LLM-Assisted Virtual Expert Weight Elicitation in Pharmaceutical Supply Chains: A Z-Number Multi-Agent Framework
Keywords:
Multi-Criteria Decision Making (MCDM); Large Language Models (LLMs); Z-Numbers; Pharmaceutical Supply Chain; Virtual Expert Agents; Vendor Managed Inventory; Cognitive SimulationAbstract
The elicitation of criteria weights in spatial and logistical Multi-Criteria Decision Making (MCDM) typically relies on panels of human domain experts. However, in specialized high-stakes contexts such as pharmaceutical inventory management, expert availability is scarce, expensive, and subject to cognitive biases. This study proposes a novel methodological framework that offers a structured alternative to traditional human panels by employing a Multi-Agent System (MAS) of Large Language Models (LLMs) to generate subjective weights. We introduce a rigorous Z-number-based fuzzy AHP approach in which LLMs, acting as autonomous virtual experts, defined as Agents LLM1, LLM2, and LLM3, perform iterative pairwise comparisons. The methodology strictly separates internal logical consistency, verified via Consistency Ratios (CR) on crisp matrices, from confidence modeling, which is handled via Z-numbers.
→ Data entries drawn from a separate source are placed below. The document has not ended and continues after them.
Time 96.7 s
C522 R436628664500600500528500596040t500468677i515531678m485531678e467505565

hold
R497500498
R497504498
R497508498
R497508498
The LLM-derived weights were aggregated over k=3 iterations to mitigate stochasticity and hybridized with objective CRITIC weights to rank nine Vendor Managed Inventory (VMI) policies. Results indicate strong ranking invariance across all agents and hybridization ratios (ρ=1.0). Beyond numerical stability, the framework demonstrates "behavioral isomorphism" with human ethical standards, explicitly enforcing a "safety-first" constraint. This suggests that LLM-driven frameworks exhibit "dominance stability," positioning them as robust cognitive simulators that align optimization metrics with domain-specific priorities such as patient safety.